Immediately after giving his valedictorian speech, high school senior Philip Root, still clad in his cap and gown, climbed into a borrowed race car and drove up to the finish line at the Las Vegas Motor Speedway.
With the yellow tassel of his graduation cap flapping in the wind, Root leaned out the window and posed for a photo as he accepted his diploma — and then took off on a celebratory lap around the track.
Root gave his speech over the radio from the broadcasting booth, which the graduating class of Faith Lutheran High School listened to as they sat with family in individual cars decked out with signs, banners and balloons. Then, in front of the empty grandstands of the racetrack that’s been idled for months due to the coronavirus, Root led his classmates as they pulled up one-by-one to the waving checkered flag to get their certificate from administrators wearing face masks. To mark the milestone, the students and their families whooped and cheered and then hit the gas pedal.

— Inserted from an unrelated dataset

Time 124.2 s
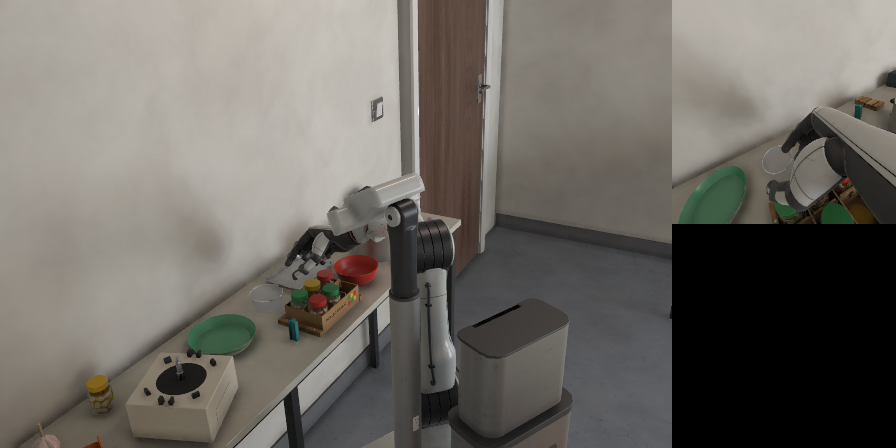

The ceremony was part of a growing push by high schools across the country to find a way to hold in-person graduations and offer up some added pomp amid the coronavirus pandemic. The graduation ceremony is seen by many as salvaging a school year in which many haven’t seen classmates for months and missed out on traditional senior activities such as proms and end-of-school parties.
There are still many schools that have settled on virtual graduations — something that’s drawn online petitions from students and parents demanding traditional commencements be held later in the year if social distancing rules are eased. Some of those virtual events have attracted famous speakers, including President Barack Obama who gave a commencement address earlier this month. The television special featured other celebrities, including NBA star LeBron James, actress Yara Shahidi and actor and singer Ben Platt.
But for schools pressing ahead with in-person graduations, that has meant coming up with creative ways to holding events while adhering to limitations on crowd sizes and social distancing guidelines. They are spacing students apart in big auditoriums with limited guests, or in one town in New Hampshire, sending seniors off with a mountaintop graduation, accessible by chairlift.
“We are using our local community resources and assets to make the best possible case out of what is a horrible current situation,” said Kevin Carpenter, principal of Kennett High School in North Conway, New Hampshire, where Cranmore Mountain ski resort is offering its services at no cost to the school for the June 13 ceremony. “It was just so important to us that we be able to try to find the best possible way we could to honor our class of 2020,” he said by email.
The 174 seniors will be allowed to each have four guests join them for a 10-minute ride on the chairlift to the mountain summit, where they will get their diploma and be photographed.
In western Maine, the rural Oxford Hills High School is making use of a twin-screen, drive-in movie theater in Bridgton for its graduation on June 21.
The family of each graduating senior is limited to one vehicle and pre-recorded segments featuring student addresses, student performances and the guest speaker will be displayed on the big screen. Also projected will be each of the students who’ll leave their vehicle to receive their diploma in the “snack shack.”
Afterward, vehicles will caravan to Oxford Plains Speedway for a private fireworks display.
“This is a class that was born in the shadow of 9/11 and is graduating in the shadow of a pandemic. These are most resilient, malleable, positive students,” said Richard Colpitts, superintendent of the Oxford Hills School District. “This is a time when many people get down on life, but this class is very positive and optimistic,” he added.
Like Faith Lutheran in Las Vegas, Phoenix-area seniors at Buckeye Union High School took a celebratory lap in cars around the Phoenix Raceway last weekend.
Other school officials are focusing not so much on the road, but the vehicle, to give students a special sendoff.
At Bay High School in Bay St. Louis, Mississippi, school officials set up a drive-in commencement, Friday night, with each of its 127 graduating seniors and their families being picked up in a loaned Jeep. The Jeeps, popular in the Gulf Coast community, ferried students to a stand to pick up their diplomas.
Some districts have chosen to turn their graduation into marathon affairs. In a Dallas suburb, a 12-hour in-person ceremony took place Friday for the 1,400 graduates of Allen High School. With social distancing in mind, they walked across one of four stages in the stadium at various times and got their diplomas from family members, with no crowds in the stands.
In Las Vegas, the school’s CEO Dr. Steve Buuck said a few parents pushed back against the idea of a racetrack graduation, urging the school to postpone and hold a traditional ceremony. Buuck said he understands that, but the school wanted to find a cool way to honor their student’s achievements in a time when large, multi-generational gatherings like high school graduations are considered too risky.
“I think — like all Americans — we all just want some normalcy,” he said. “Lord willing, we’ll be back in a normal venue next year,” he said.
Faith Lutheran senior Sanniyah Haye said she was disappointed when she learned the original graduation plans would be canceled and travel restrictions kept family from attending. But after two months without seeing her classmates, she was happy to reunite with them for a once-in-a-lifetime experience, even if it involved posing for socially-distant photos, “standing 6 feet away kind of reaching for each other in our caps and gowns and smiling,” she said with a laugh.
“I can’t be more proud of us for finally getting to the finish line,” she said — no pun intended.